Pick up a book first?

Exactly. He went to the library and sought out books that he could learn it from. However, as the Dutch-American historian of mathematics Dirk Struik, who was one of the first to write about the manuscripts, accurately put it: for studying capitalism, Marx was in the right country, England; for studying mathematics, he was in the wrong one. He wasn’t familiar with the newest mathematical literature on calculus, because it was all from continental Europe and was not yet available in England. So he studied the textbooks that were available to him. The mathematical manuscripts consisted largely of excerpts that he created on the basis of his readings, and his notes on them.

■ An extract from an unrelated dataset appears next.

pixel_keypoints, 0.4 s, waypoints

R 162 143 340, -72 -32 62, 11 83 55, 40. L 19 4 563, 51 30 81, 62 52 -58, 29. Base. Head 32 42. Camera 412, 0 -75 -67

That’s how Marx taught himself differential calculus.

Were there further reasons for his engagement with mathematics?

Yes. A further reason was – and I understand it quite well, as a mathematician – that it helped him through personal crises. We know this from letters to Engels: when one of his children died young, he did arithmetic in order to distract himself. That might sound incredible to people who are afraid of mathematics, but of course this way of keeping busy can help somebody not to grieve all the time.

What other areas of mathematics did Marx devote himself to?

He also did a little bit of algebra. Algebra consists of equations, from the most simple 2+2=4 to abstract equations up to those – think of the Pythagorean theorem – that can be illustrated geometrically.

That simply had to do with the fact that there are equations in economics.

So his interest was largely pragmatic?

There are two interpretations regarding Marx and mathematics. One – the hagiographic one, making him into a pillar saint – is that Marx was such a universal genius, that he was also a mathematical genius. That’s simply wrong. The other one is: he was a scientist, and as such, he appropriated knowledge that he needed via self-study. He also wrote geological excerpt notebooks – but luckily, it never occurs to a geologist to claim that Marx was a great geologist. (laughs)

With regard to the editorial history of the excerpt notebooks, the hagiographical element plays a role, however: those who wanted to publish the mathematical manuscripts were disappointed by their content.

Because they didn’t find in them the genius they were hoping for?

Exactly. However, his notes are nonetheless significant, simply because they show us the areas he was concerned with, and because they help us to understand and reconstruct his thought. However, Marx can be a role model for everyone who is afraid of math: there’s no reason for that, anyone can learn it.

In your entry on the manuscripts in the Historisch-kritisches Wörterbuch des Marxismus, you write: “his notes on the history of ‘infintesimal calculus’, that is, of differential and integral calculus, have a charm of their own.” What did he write?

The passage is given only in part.